В 2003 году вышла в свет энциклопедия Республики Мордовия. В первом томе справочника - биографии самых значимых граждан Мордовии. Среди них - наш земляк, уроженец села Матвеево, ныне консультант Председателя Правительства РМ Василий Данилович Еремкин.
В.Д. Еремкин родился в крестьянской семье в послевоенном августе. Среднюю школу закончил в Темниковском интернате. Там же начал писать первые заметки в нашу районную газету «Колхозный путь». В 18 лет принят в Союз журналистов России. Тяга к гуманитарным наукам, творчеству заставила подать документы в Московский госуниверситет им. Ломоносова. Однако сельскому парню без практической работы в приёме на факультет журналистики отказали, зато в Мордовский на зоотехнию приняли сразу.

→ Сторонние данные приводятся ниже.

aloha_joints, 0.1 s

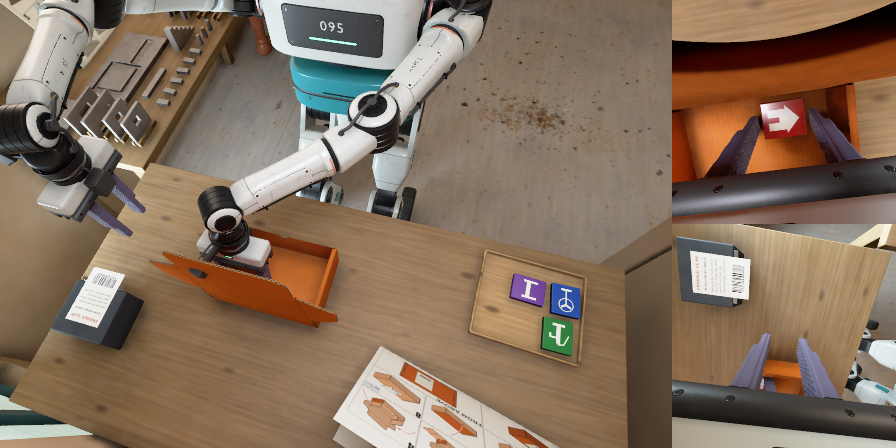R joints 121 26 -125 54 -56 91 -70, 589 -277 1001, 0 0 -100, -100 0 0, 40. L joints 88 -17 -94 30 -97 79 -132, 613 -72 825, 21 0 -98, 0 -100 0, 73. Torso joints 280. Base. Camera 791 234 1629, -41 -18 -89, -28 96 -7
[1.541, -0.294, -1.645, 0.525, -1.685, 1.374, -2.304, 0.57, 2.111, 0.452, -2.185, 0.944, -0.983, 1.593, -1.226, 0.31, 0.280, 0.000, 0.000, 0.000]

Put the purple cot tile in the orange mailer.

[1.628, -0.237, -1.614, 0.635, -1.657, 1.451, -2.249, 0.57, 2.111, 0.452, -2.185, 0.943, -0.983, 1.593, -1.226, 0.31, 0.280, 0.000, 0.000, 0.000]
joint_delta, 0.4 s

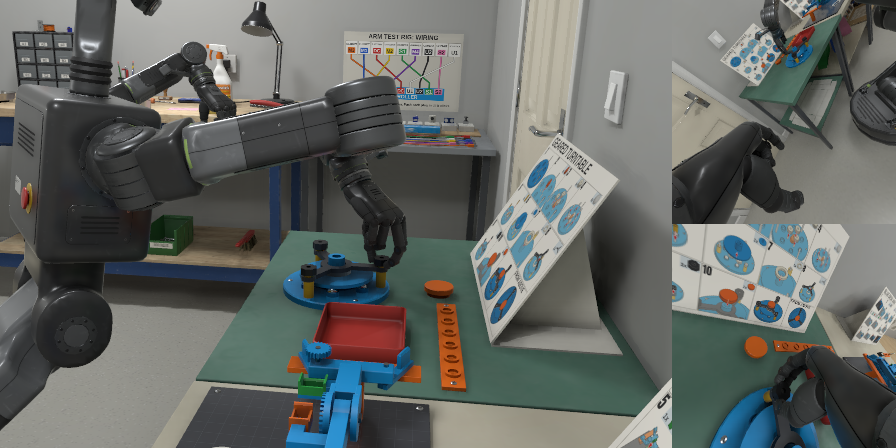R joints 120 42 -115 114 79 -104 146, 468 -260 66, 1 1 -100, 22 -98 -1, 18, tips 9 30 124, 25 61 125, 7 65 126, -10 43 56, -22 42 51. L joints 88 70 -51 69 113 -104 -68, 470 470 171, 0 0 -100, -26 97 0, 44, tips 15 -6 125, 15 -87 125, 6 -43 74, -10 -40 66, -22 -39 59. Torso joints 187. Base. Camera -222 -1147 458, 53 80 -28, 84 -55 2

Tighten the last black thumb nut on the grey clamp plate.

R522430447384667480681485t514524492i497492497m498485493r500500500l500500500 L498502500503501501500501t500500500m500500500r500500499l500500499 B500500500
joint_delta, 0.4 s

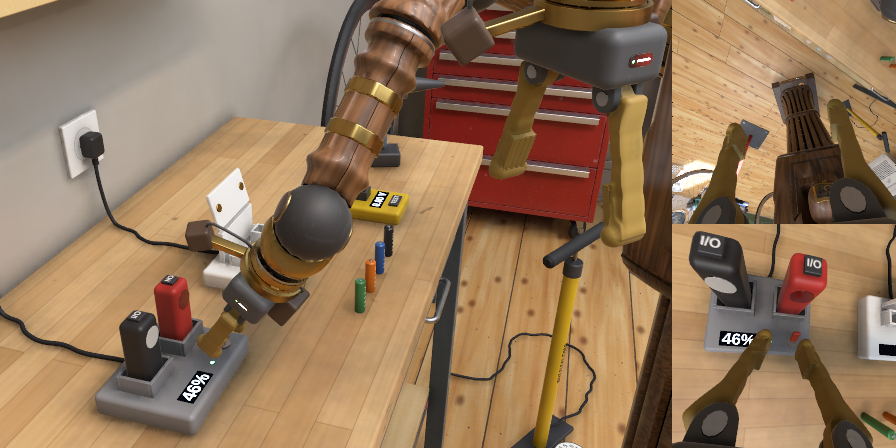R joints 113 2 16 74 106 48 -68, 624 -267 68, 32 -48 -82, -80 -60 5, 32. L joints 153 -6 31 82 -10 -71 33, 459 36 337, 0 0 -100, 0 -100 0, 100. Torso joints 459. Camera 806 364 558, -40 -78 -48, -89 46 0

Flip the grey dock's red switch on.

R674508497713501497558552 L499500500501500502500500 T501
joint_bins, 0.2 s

Свой путь в литературу начинал, работая в редакциях республиканских газет «Молодой ленинец», «Советская Мордовия». Был заведующим молодёжной редакцией и заместителем главного редактора общественно-политических передач на мордовском телевидении.
Он автор рассказов и очерков о деревне. Уже в 1968 году в Мордовском книжном издательстве вышла его первая книжка «Вырастут деревья большими». Затем в разные годы – ещё ряд изданий: «Рядом шептались колосья», «Стряпухины», «Саранск», «Не остуди сердце своё». Все книги пронизаны любовью к людям, родному мордовскому краю. Сам Василий Данилович - глубоко человечный и добрый, поэтому все его герои честны и порядочны, независимо от того, в какие бы сложнейшие ситуации ни попадали.
Василий Данилович - Лауреат государственной премий РМ и Союза журналистов МАССР. Награждён медалью «За трудовое отличие».
А читателям предлагаем один из рассказов писателя.
Он умирал
на вечерней заре.
Стояла ранняя
сухая осень.
Остывшее за день порыжелое солнце успело спрятаться то ли за горизонт, то ли за тучу - Надежда Алексеевна не различила это, но, почувствовав льющуюся из раскрытого настежь окна горницы прохладу, определила наступление вечера. Где-то вдалеке, на горизонте, схватывались зловещие зарницы, яркие всполохи их она увидела, закрывая створки окон. В чулане, за печкой, беззаботно насвистывал свою незатейливую мелодию сверчок, конечно же, не подозревая всей трагичности происходящего в доме. Нежно пламенеющий пожар берез, растущих неподалеку от дома, тоже наводил невеселые мысли о скоротечности человеческой жизни.
На душе у Надежды Алексеевны давно было неспокойно, тоскливо, а сейчас стало все настойчивее проявляться чувство неопределенности и растерянности: она уже начинала бояться этой минуты, не представляя, что же дальше-то тогда ей придется делать. Беспокоило еще и то, что до сих пор просьбу Михаила она не выполнила: вчера вдруг пожелал он увидеться с родным сыном. Соседи помогли передать Игорю эту просьбу отца. И вот, считай, сутки прошли, а к ним так никто и не пришёл.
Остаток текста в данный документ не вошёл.